Background information
- Origin: Toronto, Ontario, Canada
- Genres: Folk
- Occupation: Singer-songwriter

= Bob Snider =

Canadian singer/songwriter

Bob Snider is a Canadian singer/songwriter.

Snider grew up in Toronto and later moved to Bear River, Nova Scotia, Canada. Upon returning to Toronto in the 1980s, he befriended Bob Wiseman and other songwriters in the Toronto open stages at Fat Albert's coffee house. The Leslie Spit Treeo, Ron Sexsmith and Kyp Harness were notable friends. Bob Wiseman produced and arranged the debut record entitled You which garnered attention far and wide leading to a deal with EMI. A folk musician, Snider plays almost exclusively songs he has written himself, although notable exception was at the Bear River Reunion, where he played a cover of an old blues tune. Snider's songs have been covered by Ashley MacIsaac, Meryn Cadell and the Leslie Spit Treeo. Moxy Früvous has also covered Ash Hash on The 'b' Album. Over the years he could often be found busking in Toronto's Kensington Market district. In 2009, he relocated permanently to Bear River, Nova Scotia.

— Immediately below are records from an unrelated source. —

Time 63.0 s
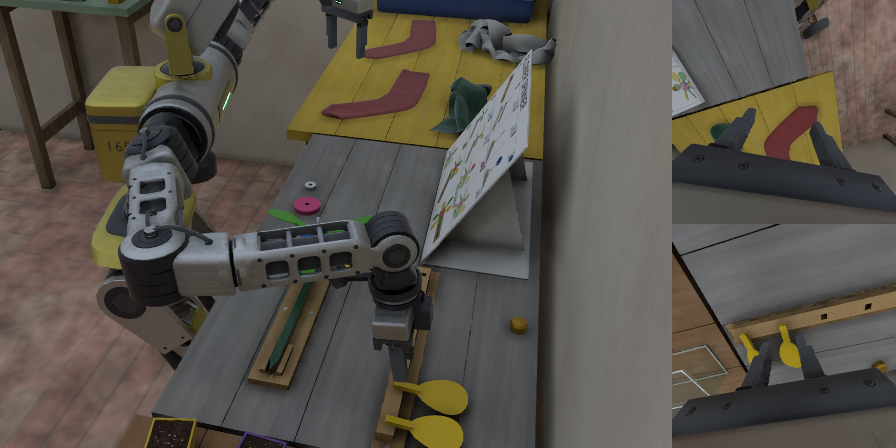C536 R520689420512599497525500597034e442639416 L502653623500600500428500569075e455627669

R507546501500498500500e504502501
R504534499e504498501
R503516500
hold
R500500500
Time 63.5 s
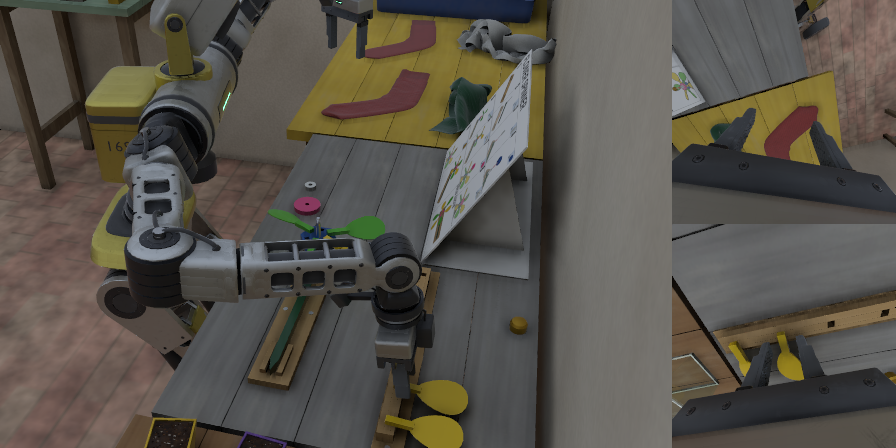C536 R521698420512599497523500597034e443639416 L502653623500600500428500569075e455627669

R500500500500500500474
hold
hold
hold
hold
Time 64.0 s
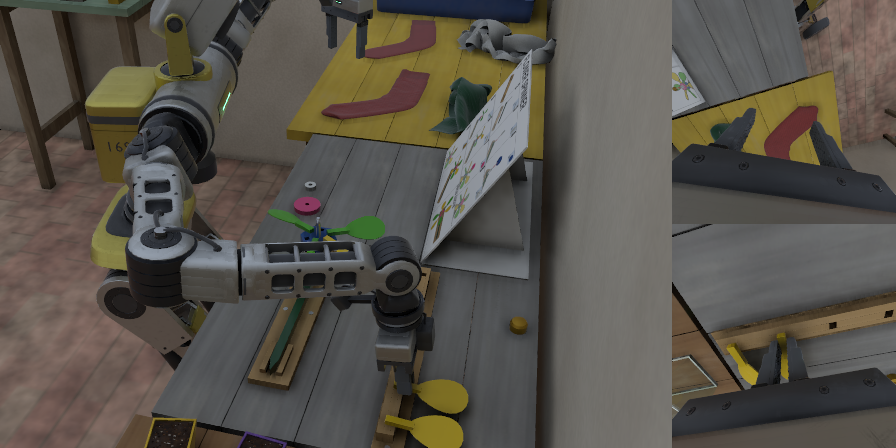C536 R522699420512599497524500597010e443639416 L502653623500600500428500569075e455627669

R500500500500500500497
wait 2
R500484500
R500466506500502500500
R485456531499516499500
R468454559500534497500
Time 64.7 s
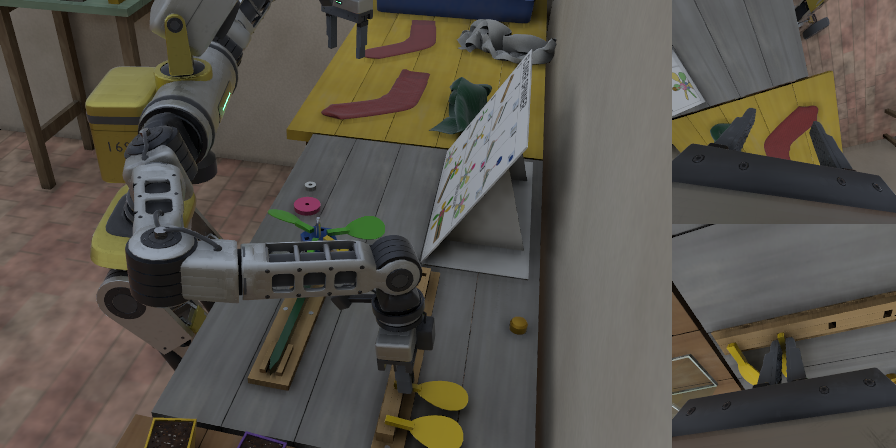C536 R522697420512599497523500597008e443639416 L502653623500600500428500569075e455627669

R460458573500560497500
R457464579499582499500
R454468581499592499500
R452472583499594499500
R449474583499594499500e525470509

His daughter, fabric artist/ designer Sarah Snider also lives there.

==Discography==
- You (1989)
- Live at the Free Times Cafe (1989)
- Caterwaul & Doggerel (1995)
- Poetreason: The Songs of Bob Snider (1996)
- Words and Pictures (1997)
- Stealin' Home (2002)
- The Street Takes you In (2007)
- A Maze In Greys (2008)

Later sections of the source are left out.